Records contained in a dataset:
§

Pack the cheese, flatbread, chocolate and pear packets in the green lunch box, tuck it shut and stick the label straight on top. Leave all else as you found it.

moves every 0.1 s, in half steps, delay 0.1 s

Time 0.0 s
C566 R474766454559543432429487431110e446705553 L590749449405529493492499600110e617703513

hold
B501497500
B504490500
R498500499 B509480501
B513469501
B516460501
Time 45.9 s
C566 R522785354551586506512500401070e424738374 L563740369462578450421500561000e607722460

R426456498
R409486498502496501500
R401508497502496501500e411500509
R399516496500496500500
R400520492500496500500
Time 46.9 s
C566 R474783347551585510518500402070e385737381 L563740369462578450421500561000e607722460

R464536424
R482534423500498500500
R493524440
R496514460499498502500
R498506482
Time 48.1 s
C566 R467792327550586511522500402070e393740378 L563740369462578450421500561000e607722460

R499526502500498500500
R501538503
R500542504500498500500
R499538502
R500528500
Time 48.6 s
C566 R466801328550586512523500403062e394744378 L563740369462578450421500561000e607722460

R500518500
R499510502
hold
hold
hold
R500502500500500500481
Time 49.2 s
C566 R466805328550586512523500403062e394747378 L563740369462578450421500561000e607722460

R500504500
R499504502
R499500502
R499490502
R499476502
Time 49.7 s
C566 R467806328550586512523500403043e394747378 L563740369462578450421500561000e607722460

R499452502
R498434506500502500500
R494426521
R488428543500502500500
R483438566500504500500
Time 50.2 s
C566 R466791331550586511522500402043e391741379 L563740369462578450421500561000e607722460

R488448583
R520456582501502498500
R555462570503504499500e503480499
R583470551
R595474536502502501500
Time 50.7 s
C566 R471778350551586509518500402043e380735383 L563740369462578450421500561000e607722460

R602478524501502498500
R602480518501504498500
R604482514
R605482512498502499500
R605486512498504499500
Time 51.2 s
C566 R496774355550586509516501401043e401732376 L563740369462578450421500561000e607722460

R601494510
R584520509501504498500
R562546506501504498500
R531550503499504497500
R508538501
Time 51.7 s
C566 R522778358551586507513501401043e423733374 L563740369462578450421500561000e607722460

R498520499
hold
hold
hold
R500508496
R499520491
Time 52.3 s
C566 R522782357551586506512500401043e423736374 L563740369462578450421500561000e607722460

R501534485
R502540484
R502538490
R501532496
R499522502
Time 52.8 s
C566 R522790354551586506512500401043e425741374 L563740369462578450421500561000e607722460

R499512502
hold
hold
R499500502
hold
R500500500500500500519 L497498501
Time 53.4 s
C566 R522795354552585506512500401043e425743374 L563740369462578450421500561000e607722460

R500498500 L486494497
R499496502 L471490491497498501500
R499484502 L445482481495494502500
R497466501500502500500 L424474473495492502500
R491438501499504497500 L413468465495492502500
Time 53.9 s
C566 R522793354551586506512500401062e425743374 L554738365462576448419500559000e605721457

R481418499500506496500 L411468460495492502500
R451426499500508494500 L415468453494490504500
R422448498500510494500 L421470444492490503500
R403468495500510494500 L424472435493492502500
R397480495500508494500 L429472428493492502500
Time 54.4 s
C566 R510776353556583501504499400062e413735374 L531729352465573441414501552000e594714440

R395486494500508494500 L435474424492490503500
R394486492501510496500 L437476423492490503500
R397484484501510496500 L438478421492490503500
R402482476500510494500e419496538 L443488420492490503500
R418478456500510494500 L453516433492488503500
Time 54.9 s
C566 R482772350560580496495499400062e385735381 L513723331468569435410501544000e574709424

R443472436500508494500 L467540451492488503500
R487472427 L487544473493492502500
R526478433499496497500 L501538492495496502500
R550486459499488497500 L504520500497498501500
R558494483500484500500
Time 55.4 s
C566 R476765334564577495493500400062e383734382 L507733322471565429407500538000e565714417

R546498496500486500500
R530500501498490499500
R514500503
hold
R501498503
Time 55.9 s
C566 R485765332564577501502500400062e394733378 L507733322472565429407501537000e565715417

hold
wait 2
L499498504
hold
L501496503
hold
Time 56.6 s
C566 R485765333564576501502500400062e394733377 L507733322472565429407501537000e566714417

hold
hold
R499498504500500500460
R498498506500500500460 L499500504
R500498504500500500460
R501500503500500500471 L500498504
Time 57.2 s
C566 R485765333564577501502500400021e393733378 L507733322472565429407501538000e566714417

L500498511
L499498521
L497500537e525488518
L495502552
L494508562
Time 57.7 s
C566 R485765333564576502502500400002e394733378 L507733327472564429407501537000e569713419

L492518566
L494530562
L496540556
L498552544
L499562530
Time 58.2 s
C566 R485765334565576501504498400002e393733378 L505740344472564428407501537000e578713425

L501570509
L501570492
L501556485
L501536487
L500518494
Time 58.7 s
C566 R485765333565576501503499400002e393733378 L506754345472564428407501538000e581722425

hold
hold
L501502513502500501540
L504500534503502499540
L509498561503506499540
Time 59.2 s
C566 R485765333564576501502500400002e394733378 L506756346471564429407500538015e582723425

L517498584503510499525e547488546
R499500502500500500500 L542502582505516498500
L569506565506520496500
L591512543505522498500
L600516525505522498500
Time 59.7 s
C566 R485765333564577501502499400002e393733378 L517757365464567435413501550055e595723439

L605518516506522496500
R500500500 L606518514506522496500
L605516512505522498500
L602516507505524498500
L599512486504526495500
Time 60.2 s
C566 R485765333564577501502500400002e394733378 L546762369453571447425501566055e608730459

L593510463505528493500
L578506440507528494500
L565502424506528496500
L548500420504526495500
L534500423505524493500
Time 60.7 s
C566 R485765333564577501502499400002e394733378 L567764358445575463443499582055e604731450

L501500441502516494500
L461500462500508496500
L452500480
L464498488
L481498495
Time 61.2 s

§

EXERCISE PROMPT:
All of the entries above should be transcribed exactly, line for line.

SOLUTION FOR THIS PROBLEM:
Pack the cheese, flatbread, chocolate and pear packets in the green lunch box, tuck it shut and stick the label straight on top. Leave all else as you found it.

moves every 0.1 s, in half steps, delay 0.1 s

Time 0.0 s
C566 R474766454559543432429487431110e446705553 L590749449405529493492499600110e617703513

hold
B501497500
B504490500
R498500499 B509480501
B513469501
B516460501
Time 45.9 s
C566 R522785354551586506512500401070e424738374 L563740369462578450421500561000e607722460

R426456498
R409486498502496501500
R401508497502496501500e411500509
R399516496500496500500
R400520492500496500500
Time 46.9 s
C566 R474783347551585510518500402070e385737381 L563740369462578450421500561000e607722460

R464536424
R482534423500498500500
R493524440
R496514460499498502500
R498506482
Time 48.1 s
C566 R467792327550586511522500402070e393740378 L563740369462578450421500561000e607722460

R499526502500498500500
R501538503
R500542504500498500500
R499538502
R500528500
Time 48.6 s
C566 R466801328550586512523500403062e394744378 L563740369462578450421500561000e607722460

R500518500
R499510502
hold
hold
hold
R500502500500500500481
Time 49.2 s
C566 R466805328550586512523500403062e394747378 L563740369462578450421500561000e607722460

R500504500
R499504502
R499500502
R499490502
R499476502
Time 49.7 s
C566 R467806328550586512523500403043e394747378 L563740369462578450421500561000e607722460

R499452502
R498434506500502500500
R494426521
R488428543500502500500
R483438566500504500500
Time 50.2 s
C566 R466791331550586511522500402043e391741379 L563740369462578450421500561000e607722460

R488448583
R520456582501502498500
R555462570503504499500e503480499
R583470551
R595474536502502501500
Time 50.7 s
C566 R471778350551586509518500402043e380735383 L563740369462578450421500561000e607722460

R602478524501502498500
R602480518501504498500
R604482514
R605482512498502499500
R605486512498504499500
Time 51.2 s
C566 R496774355550586509516501401043e401732376 L563740369462578450421500561000e607722460

R601494510
R584520509501504498500
R562546506501504498500
R531550503499504497500
R508538501
Time 51.7 s
C566 R522778358551586507513501401043e423733374 L563740369462578450421500561000e607722460

R498520499
hold
hold
hold
R500508496
R499520491
Time 52.3 s
C566 R522782357551586506512500401043e423736374 L563740369462578450421500561000e607722460

R501534485
R502540484
R502538490
R501532496
R499522502
Time 52.8 s
C566 R522790354551586506512500401043e425741374 L563740369462578450421500561000e607722460

R499512502
hold
hold
R499500502
hold
R500500500500500500519 L497498501
Time 53.4 s
C566 R522795354552585506512500401043e425743374 L563740369462578450421500561000e607722460

R500498500 L486494497
R499496502 L471490491497498501500
R499484502 L445482481495494502500
R497466501500502500500 L424474473495492502500
R491438501499504497500 L413468465495492502500
Time 53.9 s
C566 R522793354551586506512500401062e425743374 L554738365462576448419500559000e605721457

R481418499500506496500 L411468460495492502500
R451426499500508494500 L415468453494490504500
R422448498500510494500 L421470444492490503500
R403468495500510494500 L424472435493492502500
R397480495500508494500 L429472428493492502500
Time 54.4 s
C566 R510776353556583501504499400062e413735374 L531729352465573441414501552000e594714440

R395486494500508494500 L435474424492490503500
R394486492501510496500 L437476423492490503500
R397484484501510496500 L438478421492490503500
R402482476500510494500e419496538 L443488420492490503500
R418478456500510494500 L453516433492488503500
Time 54.9 s
C566 R482772350560580496495499400062e385735381 L513723331468569435410501544000e574709424

R443472436500508494500 L467540451492488503500
R487472427 L487544473493492502500
R526478433499496497500 L501538492495496502500
R550486459499488497500 L504520500497498501500
R558494483500484500500
Time 55.4 s
C566 R476765334564577495493500400062e383734382 L507733322471565429407500538000e565714417

R546498496500486500500
R530500501498490499500
R514500503
hold
R501498503
Time 55.9 s
C566 R485765332564577501502500400062e394733378 L507733322472565429407501537000e565715417

hold
wait 2
L499498504
hold
L501496503
hold
Time 56.6 s
C566 R485765333564576501502500400062e394733377 L507733322472565429407501537000e566714417

hold
hold
R499498504500500500460
R498498506500500500460 L499500504
R500498504500500500460
R501500503500500500471 L500498504
Time 57.2 s
C566 R485765333564577501502500400021e393733378 L507733322472565429407501538000e566714417

L500498511
L499498521
L497500537e525488518
L495502552
L494508562
Time 57.7 s
C566 R485765333564576502502500400002e394733378 L507733327472564429407501537000e569713419

L492518566
L494530562
L496540556
L498552544
L499562530
Time 58.2 s
C566 R485765334565576501504498400002e393733378 L505740344472564428407501537000e578713425

L501570509
L501570492
L501556485
L501536487
L500518494
Time 58.7 s
C566 R485765333565576501503499400002e393733378 L506754345472564428407501538000e581722425

hold
hold
L501502513502500501540
L504500534503502499540
L509498561503506499540
Time 59.2 s
C566 R485765333564576501502500400002e394733378 L506756346471564429407500538015e582723425

L517498584503510499525e547488546
R499500502500500500500 L542502582505516498500
L569506565506520496500
L591512543505522498500
L600516525505522498500
Time 59.7 s
C566 R485765333564577501502499400002e393733378 L517757365464567435413501550055e595723439

L605518516506522496500
R500500500 L606518514506522496500
L605516512505522498500
L602516507505524498500
L599512486504526495500
Time 60.2 s
C566 R485765333564577501502500400002e394733378 L546762369453571447425501566055e608730459

L593510463505528493500
L578506440507528494500
L565502424506528496500
L548500420504526495500
L534500423505524493500
Time 60.7 s
C566 R485765333564577501502499400002e394733378 L567764358445575463443499582055e604731450

L501500441502516494500
L461500462500508496500
L452500480
L464498488
L481498495
Time 61.2 s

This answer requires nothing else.